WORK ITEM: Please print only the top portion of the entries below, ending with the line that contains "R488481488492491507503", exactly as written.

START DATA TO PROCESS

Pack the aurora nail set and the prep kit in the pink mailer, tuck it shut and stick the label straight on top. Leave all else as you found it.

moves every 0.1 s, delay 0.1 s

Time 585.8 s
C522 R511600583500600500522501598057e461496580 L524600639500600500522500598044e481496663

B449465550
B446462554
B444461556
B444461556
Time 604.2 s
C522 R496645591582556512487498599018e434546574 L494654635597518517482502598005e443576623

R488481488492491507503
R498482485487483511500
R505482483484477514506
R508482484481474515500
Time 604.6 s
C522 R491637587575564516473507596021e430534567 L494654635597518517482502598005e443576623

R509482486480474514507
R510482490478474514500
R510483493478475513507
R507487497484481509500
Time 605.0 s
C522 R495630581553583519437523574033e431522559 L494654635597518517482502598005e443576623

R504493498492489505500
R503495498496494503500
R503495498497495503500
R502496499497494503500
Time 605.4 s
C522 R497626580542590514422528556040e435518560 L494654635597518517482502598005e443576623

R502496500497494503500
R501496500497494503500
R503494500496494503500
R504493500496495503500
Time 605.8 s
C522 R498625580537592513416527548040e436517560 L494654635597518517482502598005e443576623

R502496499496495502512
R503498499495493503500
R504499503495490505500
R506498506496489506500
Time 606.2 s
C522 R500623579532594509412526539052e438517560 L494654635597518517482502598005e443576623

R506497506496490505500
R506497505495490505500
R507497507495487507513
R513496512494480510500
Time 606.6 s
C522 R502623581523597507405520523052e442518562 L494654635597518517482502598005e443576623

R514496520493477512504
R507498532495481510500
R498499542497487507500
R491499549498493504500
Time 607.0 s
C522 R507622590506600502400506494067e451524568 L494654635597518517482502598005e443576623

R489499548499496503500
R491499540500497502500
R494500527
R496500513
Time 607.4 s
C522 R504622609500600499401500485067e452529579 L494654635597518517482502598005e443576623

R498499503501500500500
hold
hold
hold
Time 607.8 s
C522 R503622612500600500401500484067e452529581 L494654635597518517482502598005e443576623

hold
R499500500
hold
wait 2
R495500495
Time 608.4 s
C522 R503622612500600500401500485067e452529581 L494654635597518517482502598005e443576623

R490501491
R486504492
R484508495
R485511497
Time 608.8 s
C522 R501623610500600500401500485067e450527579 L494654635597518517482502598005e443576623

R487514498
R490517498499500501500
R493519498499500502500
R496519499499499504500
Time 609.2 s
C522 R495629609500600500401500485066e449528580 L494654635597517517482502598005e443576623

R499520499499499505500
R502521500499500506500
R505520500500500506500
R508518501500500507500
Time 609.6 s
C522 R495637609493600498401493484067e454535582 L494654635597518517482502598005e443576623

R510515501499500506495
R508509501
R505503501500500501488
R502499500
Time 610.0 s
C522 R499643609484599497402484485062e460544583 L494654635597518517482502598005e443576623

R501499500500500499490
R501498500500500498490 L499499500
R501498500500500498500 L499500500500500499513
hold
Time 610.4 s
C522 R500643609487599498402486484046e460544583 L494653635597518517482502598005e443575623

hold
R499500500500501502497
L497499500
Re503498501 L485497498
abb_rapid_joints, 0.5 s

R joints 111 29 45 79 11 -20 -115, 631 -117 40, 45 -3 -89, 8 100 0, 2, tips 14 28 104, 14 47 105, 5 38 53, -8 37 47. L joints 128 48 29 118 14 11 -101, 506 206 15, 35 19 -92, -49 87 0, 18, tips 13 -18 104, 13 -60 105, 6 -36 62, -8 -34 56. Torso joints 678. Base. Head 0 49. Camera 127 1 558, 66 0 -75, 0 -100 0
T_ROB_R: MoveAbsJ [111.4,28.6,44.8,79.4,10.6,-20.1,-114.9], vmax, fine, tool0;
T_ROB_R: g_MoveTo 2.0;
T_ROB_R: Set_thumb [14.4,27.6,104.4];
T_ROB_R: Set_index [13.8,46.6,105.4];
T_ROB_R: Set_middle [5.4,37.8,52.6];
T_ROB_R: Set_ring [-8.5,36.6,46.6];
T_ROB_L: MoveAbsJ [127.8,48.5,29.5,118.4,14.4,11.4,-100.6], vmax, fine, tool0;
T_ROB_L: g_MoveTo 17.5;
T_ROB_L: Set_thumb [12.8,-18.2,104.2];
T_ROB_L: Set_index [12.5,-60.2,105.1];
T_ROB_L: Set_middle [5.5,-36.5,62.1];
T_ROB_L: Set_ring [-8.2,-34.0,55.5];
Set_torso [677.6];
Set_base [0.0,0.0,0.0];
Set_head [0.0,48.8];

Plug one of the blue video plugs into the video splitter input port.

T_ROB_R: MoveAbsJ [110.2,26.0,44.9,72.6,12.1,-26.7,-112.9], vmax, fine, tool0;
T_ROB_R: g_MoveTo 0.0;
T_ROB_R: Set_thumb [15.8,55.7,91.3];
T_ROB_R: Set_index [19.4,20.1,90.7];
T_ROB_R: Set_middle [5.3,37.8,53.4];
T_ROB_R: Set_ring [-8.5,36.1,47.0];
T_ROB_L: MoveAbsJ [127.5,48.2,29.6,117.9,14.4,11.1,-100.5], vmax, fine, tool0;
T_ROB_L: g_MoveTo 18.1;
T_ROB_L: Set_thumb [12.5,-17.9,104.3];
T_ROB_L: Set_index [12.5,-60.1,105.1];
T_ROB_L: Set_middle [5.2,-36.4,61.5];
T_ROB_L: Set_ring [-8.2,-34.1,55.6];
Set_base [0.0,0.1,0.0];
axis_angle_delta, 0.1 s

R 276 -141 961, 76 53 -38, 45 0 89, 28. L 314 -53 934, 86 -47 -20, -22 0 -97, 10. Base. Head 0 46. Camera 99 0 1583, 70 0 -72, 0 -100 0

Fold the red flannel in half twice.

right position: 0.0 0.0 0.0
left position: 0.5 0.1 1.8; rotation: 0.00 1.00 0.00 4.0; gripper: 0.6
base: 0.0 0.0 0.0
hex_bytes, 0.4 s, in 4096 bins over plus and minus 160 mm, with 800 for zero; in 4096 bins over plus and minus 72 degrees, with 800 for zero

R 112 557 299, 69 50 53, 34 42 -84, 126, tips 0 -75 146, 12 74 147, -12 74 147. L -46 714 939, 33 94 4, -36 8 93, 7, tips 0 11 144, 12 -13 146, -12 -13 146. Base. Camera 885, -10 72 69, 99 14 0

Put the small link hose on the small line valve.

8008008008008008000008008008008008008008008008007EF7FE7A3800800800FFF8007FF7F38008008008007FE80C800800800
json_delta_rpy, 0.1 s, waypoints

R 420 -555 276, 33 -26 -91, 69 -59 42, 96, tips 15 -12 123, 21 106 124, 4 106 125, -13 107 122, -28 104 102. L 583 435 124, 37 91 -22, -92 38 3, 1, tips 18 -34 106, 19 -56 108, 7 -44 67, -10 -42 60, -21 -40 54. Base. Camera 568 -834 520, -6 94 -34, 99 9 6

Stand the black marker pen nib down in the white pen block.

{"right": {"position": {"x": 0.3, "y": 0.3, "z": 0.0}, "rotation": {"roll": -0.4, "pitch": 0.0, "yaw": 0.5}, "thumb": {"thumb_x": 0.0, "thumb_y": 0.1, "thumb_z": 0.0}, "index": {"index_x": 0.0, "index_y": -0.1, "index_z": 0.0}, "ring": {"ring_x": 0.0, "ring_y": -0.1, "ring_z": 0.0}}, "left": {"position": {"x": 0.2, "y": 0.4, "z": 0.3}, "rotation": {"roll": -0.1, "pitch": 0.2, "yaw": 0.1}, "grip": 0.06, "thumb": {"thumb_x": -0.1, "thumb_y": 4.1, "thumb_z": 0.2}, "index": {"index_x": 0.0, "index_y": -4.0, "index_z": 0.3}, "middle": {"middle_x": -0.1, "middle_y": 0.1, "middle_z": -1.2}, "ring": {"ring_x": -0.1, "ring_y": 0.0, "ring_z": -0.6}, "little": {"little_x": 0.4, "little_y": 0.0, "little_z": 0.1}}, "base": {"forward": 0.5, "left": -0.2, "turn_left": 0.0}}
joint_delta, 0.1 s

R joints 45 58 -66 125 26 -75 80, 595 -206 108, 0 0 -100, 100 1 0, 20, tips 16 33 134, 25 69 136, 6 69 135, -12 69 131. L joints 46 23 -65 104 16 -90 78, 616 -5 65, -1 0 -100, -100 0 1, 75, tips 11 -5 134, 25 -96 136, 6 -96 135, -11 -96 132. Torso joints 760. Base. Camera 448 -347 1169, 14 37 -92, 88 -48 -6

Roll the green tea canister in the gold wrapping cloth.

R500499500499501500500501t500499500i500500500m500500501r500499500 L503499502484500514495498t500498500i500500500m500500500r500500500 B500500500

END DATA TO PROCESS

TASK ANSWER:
Pack the aurora nail set and the prep kit in the pink mailer, tuck it shut and stick the label straight on top. Leave all else as you found it.

moves every 0.1 s, delay 0.1 s

Time 585.8 s
C522 R511600583500600500522501598057e461496580 L524600639500600500522500598044e481496663

B449465550
B446462554
B444461556
B444461556
Time 604.2 s
C522 R496645591582556512487498599018e434546574 L494654635597518517482502598005e443576623

R488481488492491507503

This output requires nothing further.